Heffner convidou Kurtzman para criar uma revista de humor na sua editora. Em 1957 saiu “Trump”. Luxuosa e sofisticada, a revista foi sucesso de crítica e fracasso de público. Heffner ainda não tinha “caixa” suficiente para bancar a revista e esperar um possível aumento de vendas. Depois de um ano, “Trump” acabou fechando. Heffner tentou de novo com “Humbug”, revista menos pretensiosa, que também não sobreviveu.
Entre mortos e feridos, salvaram-se dois: Kurtzman e Bill Elder (que estava no time das duas revistas), foram convidados a fazer quadrinhos na “Playboy”. Surgiu “Little Annie Fannie”, uma sátira à tira “Little Orfan Annie”, de Harold Gray, um dos cartunistas mais reacionários dos EUA. Annie, a original, era uma orfã criada por um milionário racista e vendedor de armas. A Annie de Kurtzman e Elder era uma louraça gostosa e ingênua que sempre perdia as roupas no meio da história. Em “Little Annie Fannie” Kurtzman ridicularizou a política, a religião e a mídia. Os quadrinhos de Elder, cuidadosamente pintados, tinham, já na época, o mesmo padrão das melhores grafic novels de hoje em dia.
“Little Annie Fannie” foi publicada até os anos 70 (inclusive pela “Playboy” brasileira), até que Kurtzman foi convidado para ser editor de humor de outra importante revista masculina. Adivinhe qual? “Esquire”, claro.
Os anos radicais
Neste meio tempo, entretanto, Kurtzman criou sua terceira revista de humor, considerada por muitos a melhor de todas: “Help!” Em “Help!”, Kurtzman reuniu os maiores talentos de sua geração com os cartunistas que estavam despontando naquele momento, como Robert Crumb (criador de “Fritz the Cat”), Gilbert Shelton (“Freak Brothers”) e Jules Feiffer (hoje em dia, cartunista do “Village Voice”). E não foi só: Jerry Lewis escreveu textos e participou de algumas fotonovelas, como vários outros astros americanos. René Goscinny, criador de “Asterix”, mandou contribuição da França. E Terry Gillian (que mais tarde se juntaria ao Monty Python) foi praticamente adotado por Kurtzman: sem ter onde morar, passou a dormir na redação da revista.
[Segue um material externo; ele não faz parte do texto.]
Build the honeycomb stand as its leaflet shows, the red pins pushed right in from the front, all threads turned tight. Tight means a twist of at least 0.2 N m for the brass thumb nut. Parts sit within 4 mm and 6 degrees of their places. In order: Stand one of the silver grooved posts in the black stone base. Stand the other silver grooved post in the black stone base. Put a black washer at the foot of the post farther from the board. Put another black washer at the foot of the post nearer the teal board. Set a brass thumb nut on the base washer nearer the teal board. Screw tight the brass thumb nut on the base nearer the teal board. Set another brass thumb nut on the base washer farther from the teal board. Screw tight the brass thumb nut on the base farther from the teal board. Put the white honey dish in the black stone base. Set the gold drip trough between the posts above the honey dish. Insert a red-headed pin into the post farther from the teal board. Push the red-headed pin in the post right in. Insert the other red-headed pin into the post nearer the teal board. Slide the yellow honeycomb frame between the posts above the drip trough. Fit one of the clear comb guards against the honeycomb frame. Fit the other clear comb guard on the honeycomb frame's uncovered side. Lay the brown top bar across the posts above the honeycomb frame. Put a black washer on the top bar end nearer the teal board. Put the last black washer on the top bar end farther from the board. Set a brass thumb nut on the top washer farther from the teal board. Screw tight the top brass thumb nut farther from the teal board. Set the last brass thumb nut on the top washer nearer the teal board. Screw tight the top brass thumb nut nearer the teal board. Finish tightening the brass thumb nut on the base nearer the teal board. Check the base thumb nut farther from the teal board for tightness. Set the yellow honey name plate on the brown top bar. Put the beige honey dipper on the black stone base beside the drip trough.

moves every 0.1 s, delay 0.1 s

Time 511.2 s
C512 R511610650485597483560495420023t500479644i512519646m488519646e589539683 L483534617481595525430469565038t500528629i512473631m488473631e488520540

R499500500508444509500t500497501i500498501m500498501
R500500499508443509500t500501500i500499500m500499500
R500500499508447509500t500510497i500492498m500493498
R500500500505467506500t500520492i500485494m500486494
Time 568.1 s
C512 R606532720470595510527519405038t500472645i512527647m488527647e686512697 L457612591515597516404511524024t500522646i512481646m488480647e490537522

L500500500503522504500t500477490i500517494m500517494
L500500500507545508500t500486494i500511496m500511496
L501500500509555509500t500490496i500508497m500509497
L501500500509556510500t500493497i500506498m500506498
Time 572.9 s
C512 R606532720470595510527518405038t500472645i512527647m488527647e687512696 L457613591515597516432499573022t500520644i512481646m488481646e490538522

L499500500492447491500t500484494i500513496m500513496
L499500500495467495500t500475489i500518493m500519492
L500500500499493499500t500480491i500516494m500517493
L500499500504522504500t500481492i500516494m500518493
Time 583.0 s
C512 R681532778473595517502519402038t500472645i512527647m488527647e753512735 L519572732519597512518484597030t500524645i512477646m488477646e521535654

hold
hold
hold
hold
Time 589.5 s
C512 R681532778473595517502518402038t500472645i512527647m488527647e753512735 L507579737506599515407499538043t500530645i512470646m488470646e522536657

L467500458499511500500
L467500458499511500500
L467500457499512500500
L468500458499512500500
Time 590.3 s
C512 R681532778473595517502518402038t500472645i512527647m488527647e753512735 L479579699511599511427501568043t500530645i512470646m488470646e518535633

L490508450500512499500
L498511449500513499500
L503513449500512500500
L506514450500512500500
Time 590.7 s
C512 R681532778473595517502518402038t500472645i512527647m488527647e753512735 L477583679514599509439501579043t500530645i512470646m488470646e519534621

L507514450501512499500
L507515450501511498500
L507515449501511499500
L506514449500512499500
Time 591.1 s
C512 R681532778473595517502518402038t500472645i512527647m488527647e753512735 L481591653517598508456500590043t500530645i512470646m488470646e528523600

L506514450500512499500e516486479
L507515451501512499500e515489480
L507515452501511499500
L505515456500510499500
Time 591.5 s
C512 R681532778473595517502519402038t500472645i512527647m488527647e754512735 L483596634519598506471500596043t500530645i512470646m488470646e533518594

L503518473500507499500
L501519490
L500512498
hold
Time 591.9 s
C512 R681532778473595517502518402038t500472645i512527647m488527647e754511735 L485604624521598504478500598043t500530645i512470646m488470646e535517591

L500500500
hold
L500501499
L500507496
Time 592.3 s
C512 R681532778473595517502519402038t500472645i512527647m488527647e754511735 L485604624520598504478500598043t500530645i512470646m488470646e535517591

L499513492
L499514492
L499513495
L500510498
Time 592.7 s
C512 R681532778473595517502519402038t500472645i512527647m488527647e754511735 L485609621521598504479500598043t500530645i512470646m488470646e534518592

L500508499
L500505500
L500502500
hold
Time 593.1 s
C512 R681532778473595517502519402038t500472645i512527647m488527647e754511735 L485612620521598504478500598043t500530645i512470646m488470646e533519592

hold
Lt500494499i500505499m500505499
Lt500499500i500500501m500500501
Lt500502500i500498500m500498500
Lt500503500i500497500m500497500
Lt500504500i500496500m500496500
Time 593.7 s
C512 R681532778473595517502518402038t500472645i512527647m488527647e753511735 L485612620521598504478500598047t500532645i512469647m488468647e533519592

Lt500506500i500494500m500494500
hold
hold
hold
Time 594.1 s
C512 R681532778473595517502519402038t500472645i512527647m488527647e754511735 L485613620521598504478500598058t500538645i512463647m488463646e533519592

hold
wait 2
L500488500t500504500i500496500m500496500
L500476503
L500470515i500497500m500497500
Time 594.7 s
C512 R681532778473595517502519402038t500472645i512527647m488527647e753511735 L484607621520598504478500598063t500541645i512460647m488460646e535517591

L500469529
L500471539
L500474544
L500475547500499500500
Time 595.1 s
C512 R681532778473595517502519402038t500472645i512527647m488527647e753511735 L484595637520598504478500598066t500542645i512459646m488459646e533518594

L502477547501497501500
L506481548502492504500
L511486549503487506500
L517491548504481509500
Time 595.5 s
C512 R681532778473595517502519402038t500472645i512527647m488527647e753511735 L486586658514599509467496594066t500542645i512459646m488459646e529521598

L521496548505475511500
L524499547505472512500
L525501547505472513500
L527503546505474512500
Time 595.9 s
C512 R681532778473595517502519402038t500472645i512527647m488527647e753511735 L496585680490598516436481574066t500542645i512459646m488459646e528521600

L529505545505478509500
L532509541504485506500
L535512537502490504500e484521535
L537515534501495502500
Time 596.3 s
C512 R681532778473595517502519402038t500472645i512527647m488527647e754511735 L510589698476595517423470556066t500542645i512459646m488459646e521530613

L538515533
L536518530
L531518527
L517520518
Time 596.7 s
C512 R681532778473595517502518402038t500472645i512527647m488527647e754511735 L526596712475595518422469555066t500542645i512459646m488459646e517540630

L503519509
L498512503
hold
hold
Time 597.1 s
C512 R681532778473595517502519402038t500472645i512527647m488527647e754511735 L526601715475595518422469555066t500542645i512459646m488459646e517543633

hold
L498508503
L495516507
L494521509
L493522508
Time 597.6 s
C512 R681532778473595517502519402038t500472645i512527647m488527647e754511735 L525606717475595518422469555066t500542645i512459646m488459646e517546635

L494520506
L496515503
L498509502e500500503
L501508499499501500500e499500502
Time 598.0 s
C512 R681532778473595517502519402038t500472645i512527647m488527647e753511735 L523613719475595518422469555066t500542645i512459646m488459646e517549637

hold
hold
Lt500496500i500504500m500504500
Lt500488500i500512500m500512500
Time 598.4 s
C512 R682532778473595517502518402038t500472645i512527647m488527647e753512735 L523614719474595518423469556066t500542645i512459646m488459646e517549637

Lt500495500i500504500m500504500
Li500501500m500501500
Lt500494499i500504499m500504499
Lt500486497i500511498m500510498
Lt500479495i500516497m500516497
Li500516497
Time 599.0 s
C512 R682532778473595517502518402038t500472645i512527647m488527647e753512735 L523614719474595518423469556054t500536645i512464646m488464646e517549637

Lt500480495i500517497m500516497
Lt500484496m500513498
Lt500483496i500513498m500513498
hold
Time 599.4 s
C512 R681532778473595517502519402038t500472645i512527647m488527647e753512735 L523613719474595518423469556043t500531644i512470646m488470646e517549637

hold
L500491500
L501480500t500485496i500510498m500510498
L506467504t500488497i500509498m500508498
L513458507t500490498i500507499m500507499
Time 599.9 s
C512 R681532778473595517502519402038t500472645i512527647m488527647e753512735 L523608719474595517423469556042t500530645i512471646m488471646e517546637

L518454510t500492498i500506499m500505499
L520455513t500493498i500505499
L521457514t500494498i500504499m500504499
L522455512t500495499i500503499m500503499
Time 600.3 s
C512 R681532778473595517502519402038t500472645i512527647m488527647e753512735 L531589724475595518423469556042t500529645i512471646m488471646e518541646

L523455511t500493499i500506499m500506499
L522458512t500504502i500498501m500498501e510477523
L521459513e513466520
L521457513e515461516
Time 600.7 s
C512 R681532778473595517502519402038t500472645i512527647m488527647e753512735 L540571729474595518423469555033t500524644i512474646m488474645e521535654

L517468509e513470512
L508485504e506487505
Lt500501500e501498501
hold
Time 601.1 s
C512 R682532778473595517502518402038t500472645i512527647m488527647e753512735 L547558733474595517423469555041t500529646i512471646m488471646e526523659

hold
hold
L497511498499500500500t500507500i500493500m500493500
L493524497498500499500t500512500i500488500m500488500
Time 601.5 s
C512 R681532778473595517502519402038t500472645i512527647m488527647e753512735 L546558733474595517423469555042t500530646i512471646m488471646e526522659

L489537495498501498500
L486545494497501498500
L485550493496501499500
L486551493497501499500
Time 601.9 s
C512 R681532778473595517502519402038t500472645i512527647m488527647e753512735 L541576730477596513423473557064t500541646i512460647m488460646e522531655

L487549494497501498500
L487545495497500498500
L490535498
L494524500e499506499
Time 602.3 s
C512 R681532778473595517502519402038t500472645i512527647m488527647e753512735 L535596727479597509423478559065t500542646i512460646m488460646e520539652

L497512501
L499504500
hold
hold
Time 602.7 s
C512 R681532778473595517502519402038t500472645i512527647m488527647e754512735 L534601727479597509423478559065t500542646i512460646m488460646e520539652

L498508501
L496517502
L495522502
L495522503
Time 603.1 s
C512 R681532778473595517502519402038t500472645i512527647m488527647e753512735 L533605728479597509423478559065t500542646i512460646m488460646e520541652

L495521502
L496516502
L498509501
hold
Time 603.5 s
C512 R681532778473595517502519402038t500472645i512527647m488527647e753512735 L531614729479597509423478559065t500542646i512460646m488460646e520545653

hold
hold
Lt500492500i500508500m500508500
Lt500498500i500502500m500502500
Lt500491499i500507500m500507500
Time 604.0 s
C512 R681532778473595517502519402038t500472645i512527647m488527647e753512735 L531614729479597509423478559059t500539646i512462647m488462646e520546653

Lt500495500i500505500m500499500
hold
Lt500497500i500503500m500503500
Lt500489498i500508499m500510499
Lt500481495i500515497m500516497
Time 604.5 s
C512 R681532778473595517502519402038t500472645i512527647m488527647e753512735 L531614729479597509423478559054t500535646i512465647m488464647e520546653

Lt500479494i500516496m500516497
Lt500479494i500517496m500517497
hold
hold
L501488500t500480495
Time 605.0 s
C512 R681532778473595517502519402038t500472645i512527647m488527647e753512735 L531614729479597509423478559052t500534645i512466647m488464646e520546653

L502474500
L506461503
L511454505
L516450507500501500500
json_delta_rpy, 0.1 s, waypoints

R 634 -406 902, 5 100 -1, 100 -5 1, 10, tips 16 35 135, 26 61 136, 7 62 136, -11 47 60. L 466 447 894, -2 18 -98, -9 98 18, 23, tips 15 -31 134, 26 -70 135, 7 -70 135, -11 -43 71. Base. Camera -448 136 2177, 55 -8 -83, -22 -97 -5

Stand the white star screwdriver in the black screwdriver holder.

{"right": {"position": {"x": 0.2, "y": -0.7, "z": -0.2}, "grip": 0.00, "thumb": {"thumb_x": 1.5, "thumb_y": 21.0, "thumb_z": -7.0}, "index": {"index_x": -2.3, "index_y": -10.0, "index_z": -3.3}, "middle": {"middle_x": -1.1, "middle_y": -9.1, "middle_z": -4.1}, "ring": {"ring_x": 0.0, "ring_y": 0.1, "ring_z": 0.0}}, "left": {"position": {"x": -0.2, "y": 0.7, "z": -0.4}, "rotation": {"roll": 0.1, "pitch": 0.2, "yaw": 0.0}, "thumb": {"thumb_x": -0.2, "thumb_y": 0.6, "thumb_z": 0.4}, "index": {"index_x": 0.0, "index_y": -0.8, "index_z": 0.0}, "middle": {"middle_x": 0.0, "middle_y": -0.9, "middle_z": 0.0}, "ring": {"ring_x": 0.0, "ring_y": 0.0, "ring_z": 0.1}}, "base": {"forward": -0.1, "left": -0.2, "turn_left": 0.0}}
“Help!” pode não ter sido o maior sucesso de Kurtzman, mas foi a “ponte” entre duas gerações de cartunistas, revelou inúmeros artistas e escritores e foi a revista na qual ele escreveu e desenhou suas melhores histórias (mais tarde reunidas no livro “Jungle Book”). Mais que isso, “Help!” refletiu sua época: a explosão beatnik, o início da contracultura e o começo da era em que o conservadorismo e o liberalismo travariam uma batalha de vida ou morte em território americano.
Harvey Kurtzman morreu há 29 anos, em Nova York, depois de ter influenciado pelo menos três gerações de humoristas. Não por acaso. Kurtzman sempre soube que humor é coisa séria. Afinal, como diz Millôr Fernandes, “uma coisa é ser o rei dos palhaços, outra coisa é ser o palhaço dos reis”.